In his email to Undark, Ioannidis also suggested more information on his team's methodologies was forthcoming — and that it will prove their interpretation of the data to be sound. "We will be posting an updated version of the study preprint soon with far more data, additional analyses, more detail on methods and responses, that show that our data and inferences are robust," he said, adding: "I hope that scientists will be able to focus calmly on the science and not on a blame game or a clash of political agendas. I clearly do not have any political agenda, and the least plausible characterization would be that I am 'conservative,' given my track record," Ioannidis said. "My key focus remains to try to learn what I don't know and diminish my ignorance."
In the meantime, critics of Ioannidis say the evidence remains murky, leaving them to wonder whether a venerated scientist known for his learned and very often justified skepticism of others' scientific work has become blind to his own methodological flaws. Travis Gerke, an epidemiologist at the Moffitt Cancer Center and a visiting scientist at the Harvard T.H. Chan School of Public Health, said that he read Ioannidis' work while a graduate student.
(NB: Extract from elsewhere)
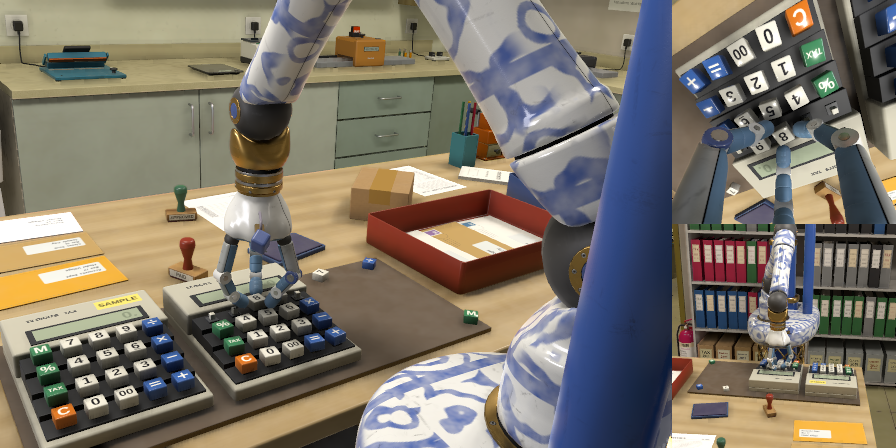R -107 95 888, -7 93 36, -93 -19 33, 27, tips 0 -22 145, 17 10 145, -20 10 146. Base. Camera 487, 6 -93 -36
Recently he has wondered if Ioannidis should consider re-reading his own most famous paper, "Why Most Published Research Findings are False."
"His current study fits most of the high-risk criteria for falsehood that he outlines, such as publishing in a really hot scientific field with few corroborating studies, using a small bias sample, [and] reporting provocative findings in a politically charged arena," Gerke said.
"If you just go through his own work," Gerke added, "he seems to be breaking all his own rules."